Diese Flexibilität bringt aber auch Risiken mit sich. In neu erschlossenen Regionen könnten geeignete Bedingungen für den Winterschlaf fehlen, wie etwa passende Quartiere oder ausreichend Nahrung im Herbst. Die Temperatur allein reicht also nicht aus, um das Überleben sicherzustellen.

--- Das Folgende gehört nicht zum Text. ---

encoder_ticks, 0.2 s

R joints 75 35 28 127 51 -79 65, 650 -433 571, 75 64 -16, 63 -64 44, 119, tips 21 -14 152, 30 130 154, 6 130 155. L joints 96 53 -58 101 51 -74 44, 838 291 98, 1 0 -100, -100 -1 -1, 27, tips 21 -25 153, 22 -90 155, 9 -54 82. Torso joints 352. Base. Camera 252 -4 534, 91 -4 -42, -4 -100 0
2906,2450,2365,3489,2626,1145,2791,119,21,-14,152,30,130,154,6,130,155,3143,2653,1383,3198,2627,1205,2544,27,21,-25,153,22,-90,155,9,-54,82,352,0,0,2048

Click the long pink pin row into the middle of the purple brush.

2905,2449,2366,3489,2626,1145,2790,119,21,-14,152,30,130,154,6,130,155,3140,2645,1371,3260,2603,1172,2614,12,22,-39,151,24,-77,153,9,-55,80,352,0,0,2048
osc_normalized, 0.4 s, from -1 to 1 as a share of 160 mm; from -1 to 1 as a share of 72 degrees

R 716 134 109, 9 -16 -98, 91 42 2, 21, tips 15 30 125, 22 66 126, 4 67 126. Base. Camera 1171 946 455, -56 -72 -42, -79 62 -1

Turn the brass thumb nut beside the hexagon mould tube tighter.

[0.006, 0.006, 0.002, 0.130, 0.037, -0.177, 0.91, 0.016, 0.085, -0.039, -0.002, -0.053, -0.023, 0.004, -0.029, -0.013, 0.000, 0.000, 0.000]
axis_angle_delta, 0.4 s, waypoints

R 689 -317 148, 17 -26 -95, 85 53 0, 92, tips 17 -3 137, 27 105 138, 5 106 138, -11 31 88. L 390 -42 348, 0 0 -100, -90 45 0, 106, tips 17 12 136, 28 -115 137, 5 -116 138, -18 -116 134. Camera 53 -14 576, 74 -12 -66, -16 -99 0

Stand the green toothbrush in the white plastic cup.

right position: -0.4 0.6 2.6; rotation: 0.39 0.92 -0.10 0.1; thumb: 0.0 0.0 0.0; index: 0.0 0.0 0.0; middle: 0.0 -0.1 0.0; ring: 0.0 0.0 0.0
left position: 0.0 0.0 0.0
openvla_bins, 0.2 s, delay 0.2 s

„Das bedeutet, dass wir möglicherweise die geeigneten Winterschlafgebiete anderer Arten anhand der gleichen Parameter kartieren könnten. – Wir dürfen nicht vergessen, dass die Umweltfaktoren für erfolgreichen Winterschlaf und letztlich das Überleben von Arten vielfältiger und komplexer sind als nur die Umgebungstemperatur.“
– Prof. Dr. Christian Voigt, Leiter der Abteilung für Evolutionäre Ökologie am Leibniz-IZW

Die Forschung zeigt, wie eng Klimaveränderungen und Tierverhalten verknüpft sind. Damit Schutzmaßnahmen rechtzeitig angepasst werden können, ist es umso wichtiger, ökophysiologische Prozesse besser zu verstehen.

Quellenhinweis:

Kravchenko, K., Voigt, C. C., Volkholz, J., Courtiol, A., & Currie, S. E. (2025): Shorter and warmer winters expand the hibernation area of bats in Europe. Ecology Letters 28/5, e70119.